Terdapat juga falsafah hidup khas Nusantara yang diulas di glossary kitab ini, yaitu “al-Ta’âwun al-Musytarak” atau Gotong Royong.

Keberadaan kitab ini sezaman dengan kitab-kitab karangan ulama Nusantara yang ditulis dan diterbitkan di Timur Tengah pada saat itu, seperti Syaikh ‘Abd al-Qâdir al-Mandailî, Syaikh ‘Abd al-Hamîd al-Khatîb al-Minangkabâwî al-Makkî, Syaikh Muhammad Yâsîn ibn ‘Îsâ al-Fâdânî, Syaikh Marzûqî al-Batâwî, Syaikh Ihsân ibn Dahlân al-Jamfasî al-Kedîrî, dan lain-lain.

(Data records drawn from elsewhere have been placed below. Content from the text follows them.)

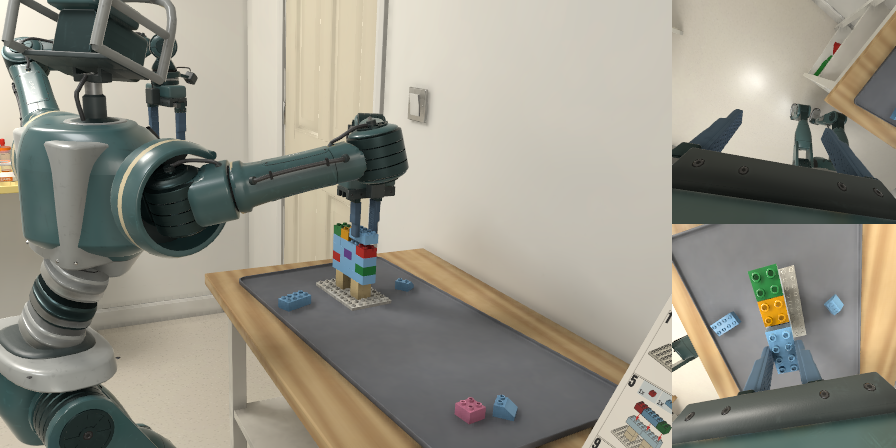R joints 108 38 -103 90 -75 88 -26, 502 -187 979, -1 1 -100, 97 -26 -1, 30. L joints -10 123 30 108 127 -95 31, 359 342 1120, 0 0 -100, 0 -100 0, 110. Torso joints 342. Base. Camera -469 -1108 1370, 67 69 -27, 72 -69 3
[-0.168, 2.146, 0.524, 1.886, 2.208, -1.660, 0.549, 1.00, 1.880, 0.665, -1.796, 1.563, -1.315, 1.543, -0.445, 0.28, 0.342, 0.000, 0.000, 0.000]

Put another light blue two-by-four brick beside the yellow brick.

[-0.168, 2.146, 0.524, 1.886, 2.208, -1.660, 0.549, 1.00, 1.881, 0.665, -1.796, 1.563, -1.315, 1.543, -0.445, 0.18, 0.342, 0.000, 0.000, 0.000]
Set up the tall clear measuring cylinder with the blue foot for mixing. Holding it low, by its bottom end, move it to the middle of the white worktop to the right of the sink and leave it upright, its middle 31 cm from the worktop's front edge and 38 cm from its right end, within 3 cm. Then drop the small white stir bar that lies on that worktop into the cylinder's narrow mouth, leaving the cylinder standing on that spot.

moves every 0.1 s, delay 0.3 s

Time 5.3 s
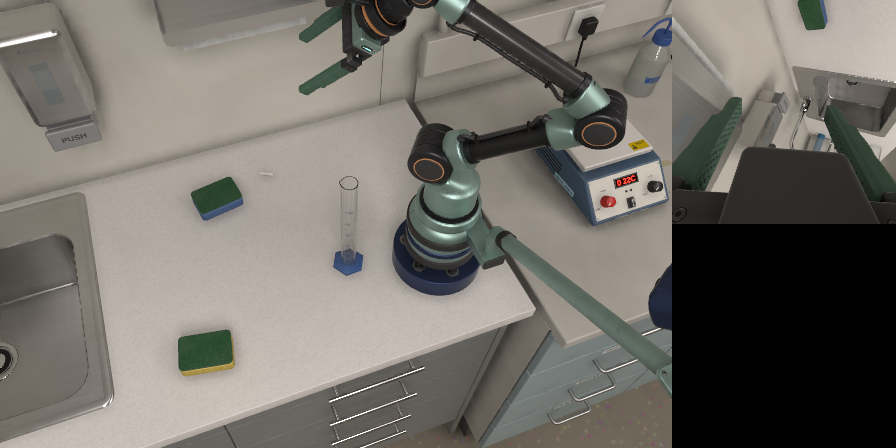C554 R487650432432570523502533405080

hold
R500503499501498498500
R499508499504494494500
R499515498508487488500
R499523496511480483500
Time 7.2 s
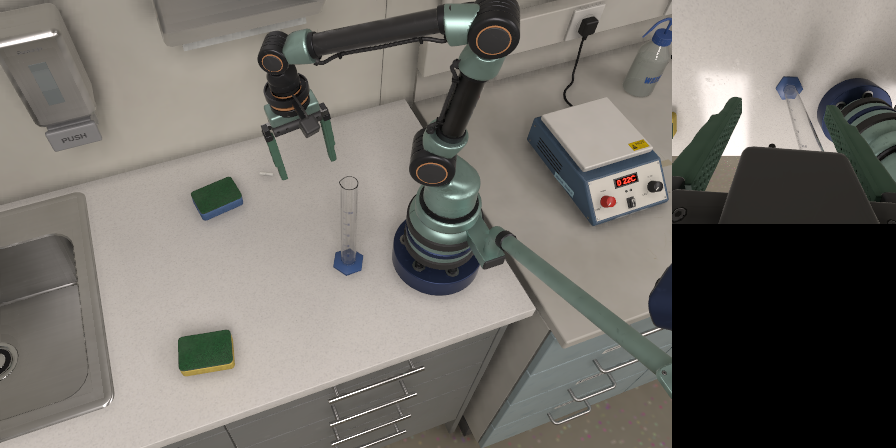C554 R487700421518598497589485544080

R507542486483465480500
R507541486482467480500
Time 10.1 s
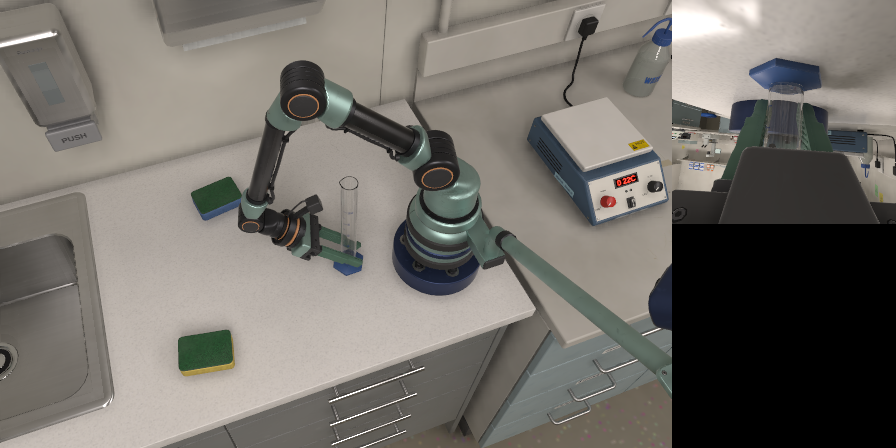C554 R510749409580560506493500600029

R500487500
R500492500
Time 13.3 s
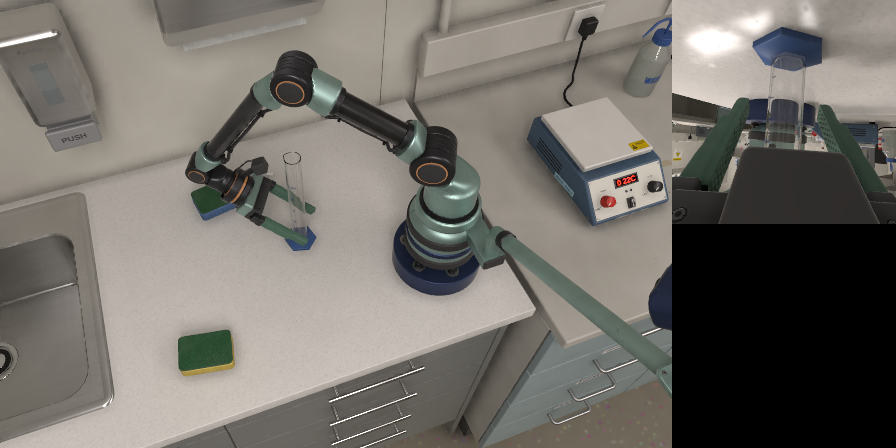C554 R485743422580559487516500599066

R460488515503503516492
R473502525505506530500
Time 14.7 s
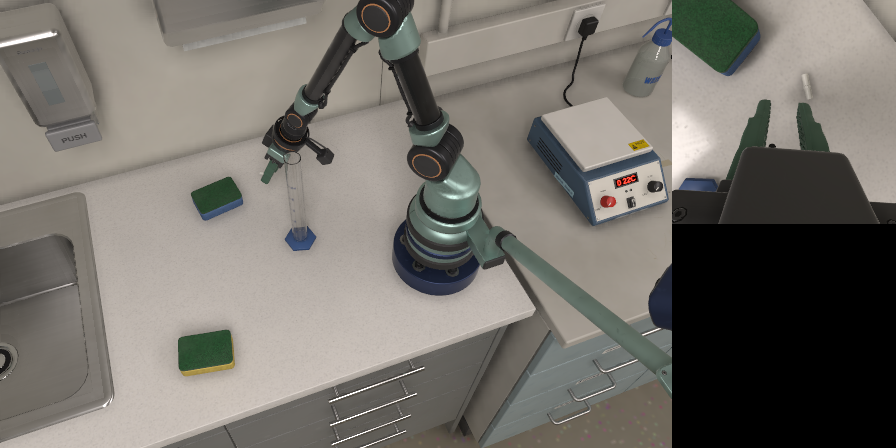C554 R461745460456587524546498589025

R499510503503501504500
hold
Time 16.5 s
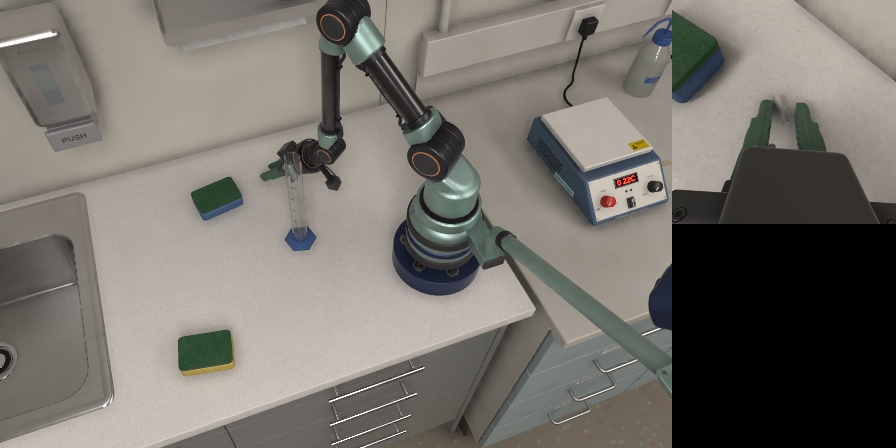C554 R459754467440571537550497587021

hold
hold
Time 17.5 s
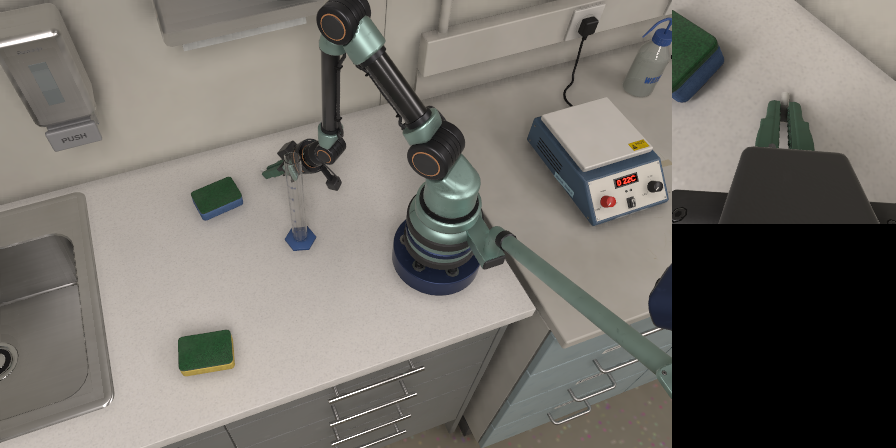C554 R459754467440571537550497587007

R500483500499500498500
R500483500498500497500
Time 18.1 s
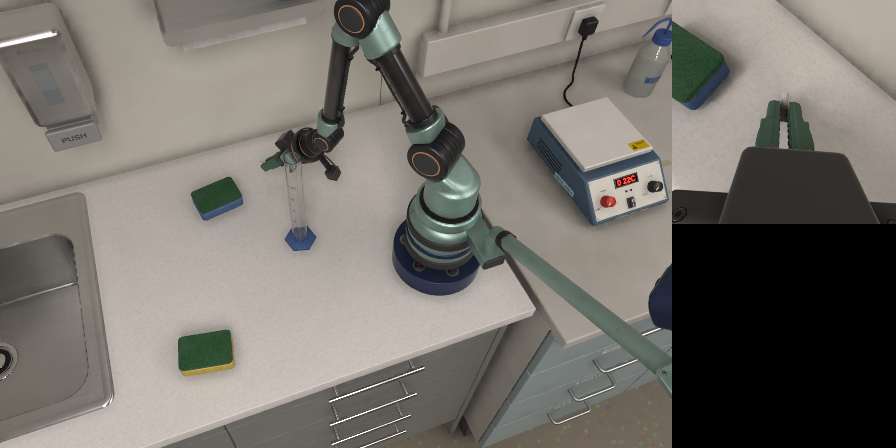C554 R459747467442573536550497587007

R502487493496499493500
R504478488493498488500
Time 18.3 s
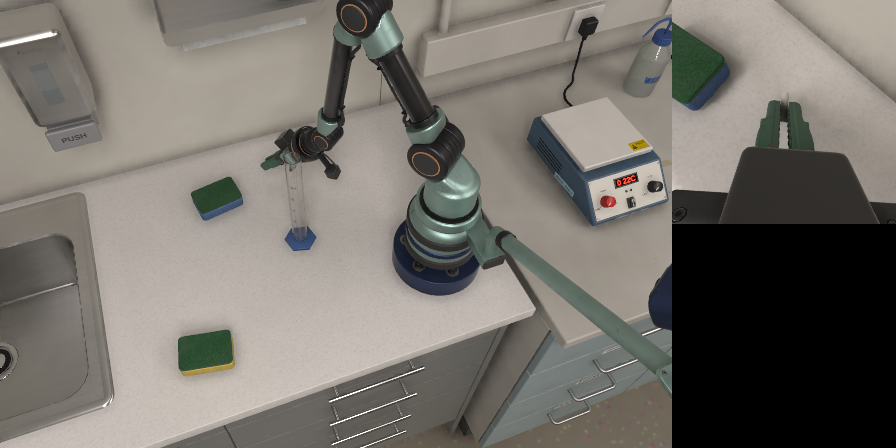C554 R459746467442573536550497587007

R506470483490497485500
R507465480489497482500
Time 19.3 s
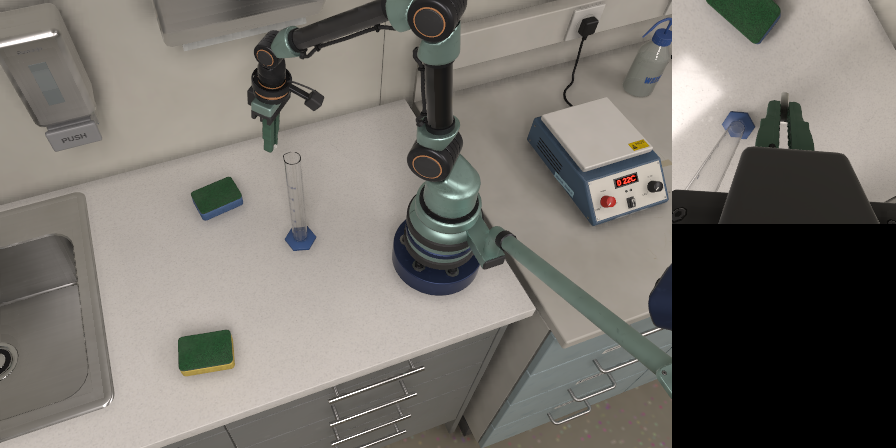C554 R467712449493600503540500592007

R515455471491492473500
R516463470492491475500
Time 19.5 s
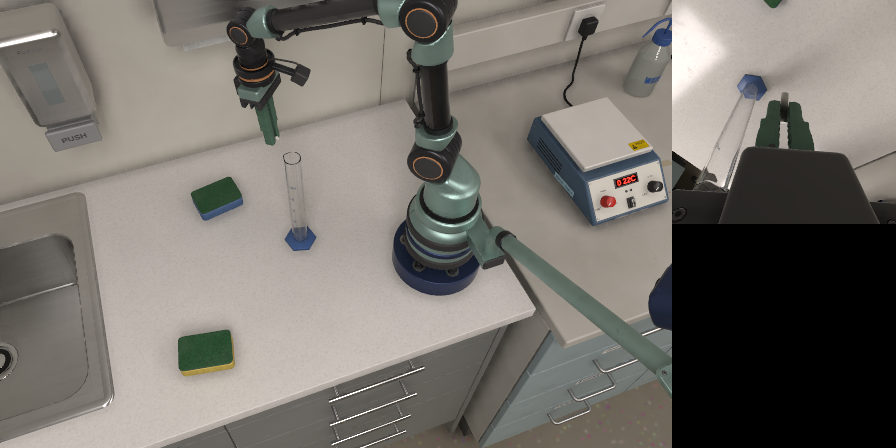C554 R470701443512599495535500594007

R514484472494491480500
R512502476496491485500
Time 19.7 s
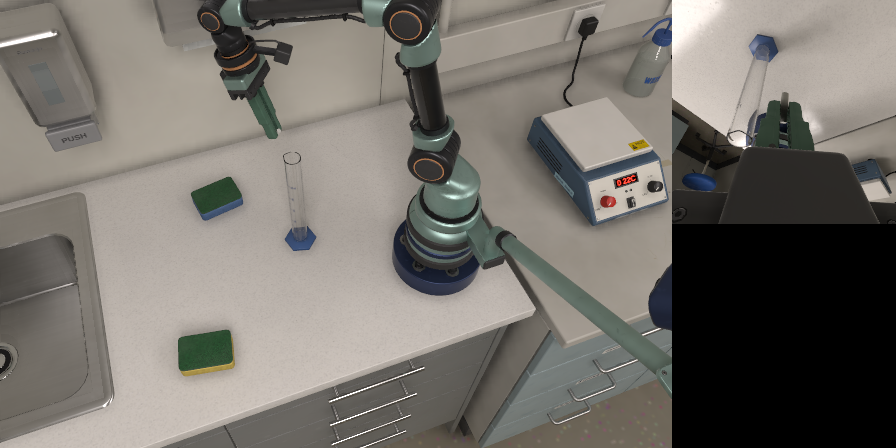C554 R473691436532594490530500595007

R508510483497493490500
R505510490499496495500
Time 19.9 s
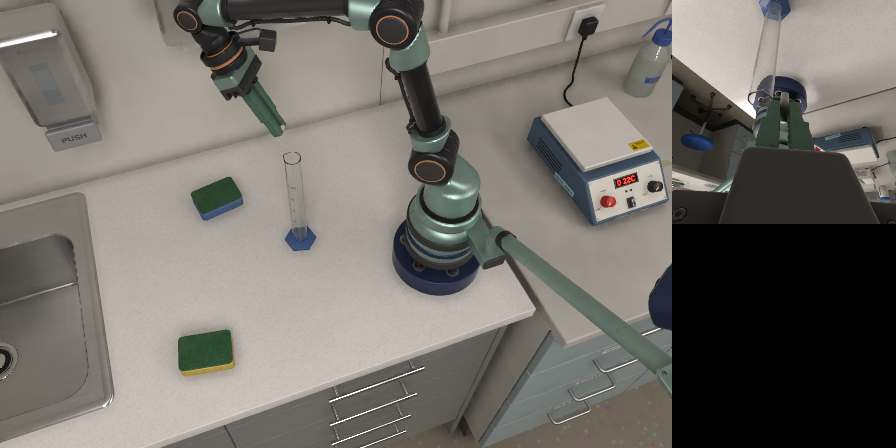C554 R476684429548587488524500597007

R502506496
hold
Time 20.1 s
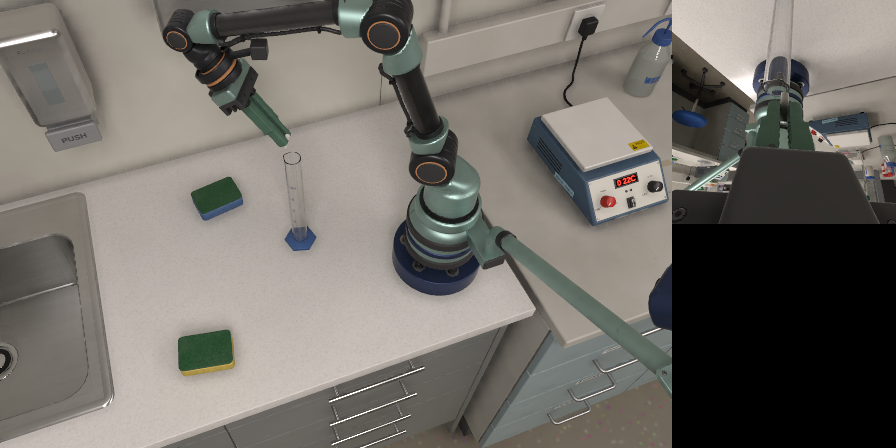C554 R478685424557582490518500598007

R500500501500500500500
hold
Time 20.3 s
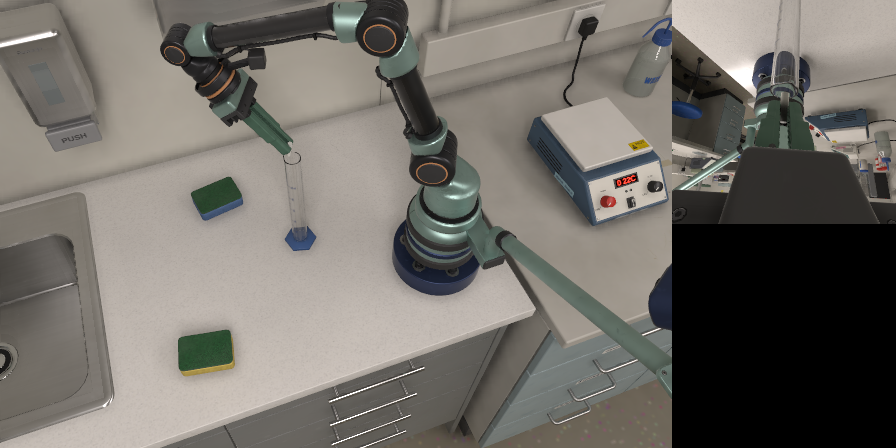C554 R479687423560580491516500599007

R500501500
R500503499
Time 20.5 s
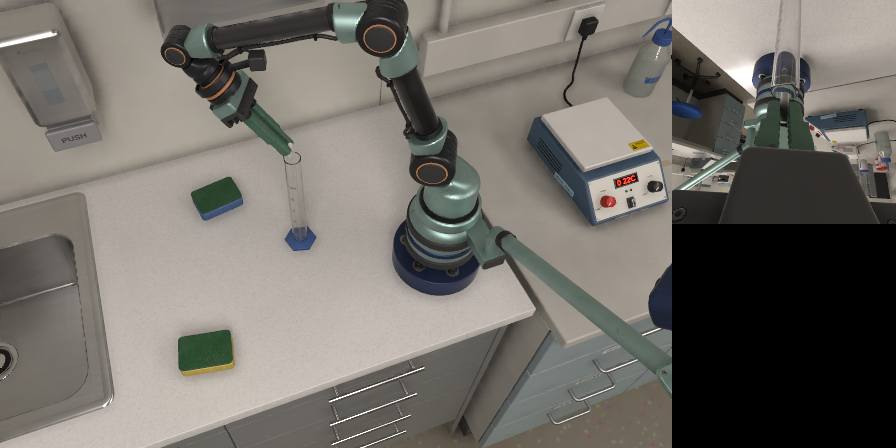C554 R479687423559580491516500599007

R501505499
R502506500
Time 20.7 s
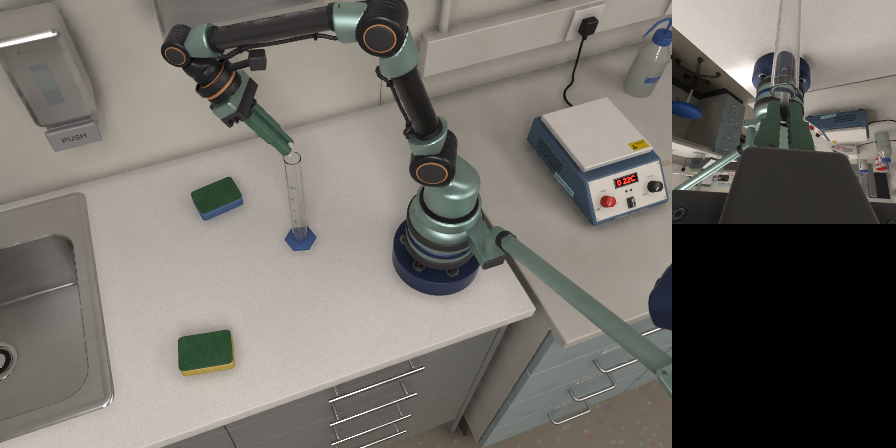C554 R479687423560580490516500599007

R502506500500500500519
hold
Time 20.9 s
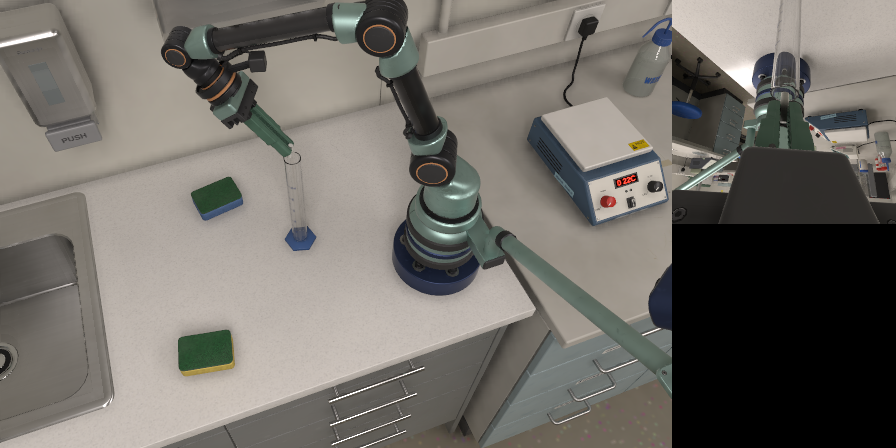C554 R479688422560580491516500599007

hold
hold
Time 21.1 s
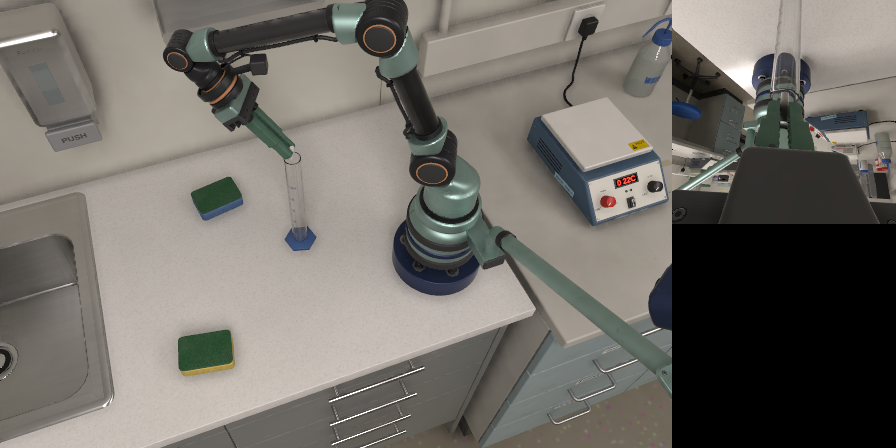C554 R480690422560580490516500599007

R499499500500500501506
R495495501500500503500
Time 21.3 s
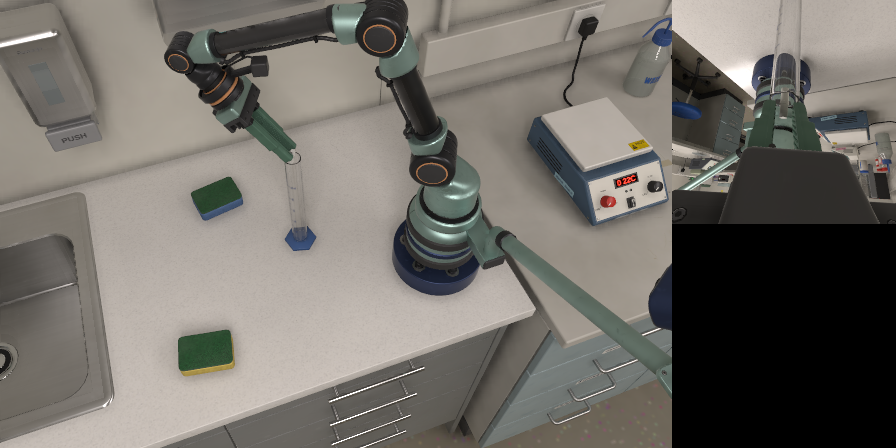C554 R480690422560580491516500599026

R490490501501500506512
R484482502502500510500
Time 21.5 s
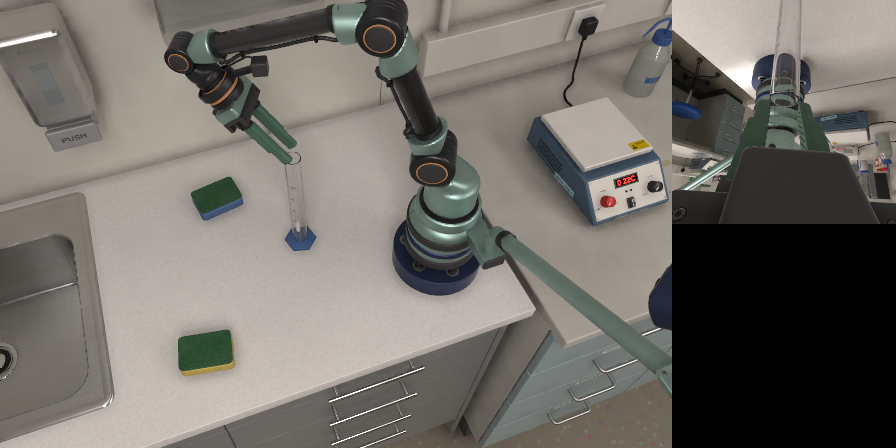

Di tahun yang sama dengan terbitnya kitab “al-‘Audah ilâ Iktisyâf Tsauratinâ” ini (1959), seorang ulama besar Nusantara, yaitu Haji Abdul Malik Karim Amrullah (HAMKA), diundang untuk datang ke Universitas Al-Azhar Kairo untuk menerima gelar doktor honoris causa (duktûrah al-syaraf). []

A. Ginanjar Sya’ban, Dosen Pascasarjana STAINU Jakarta.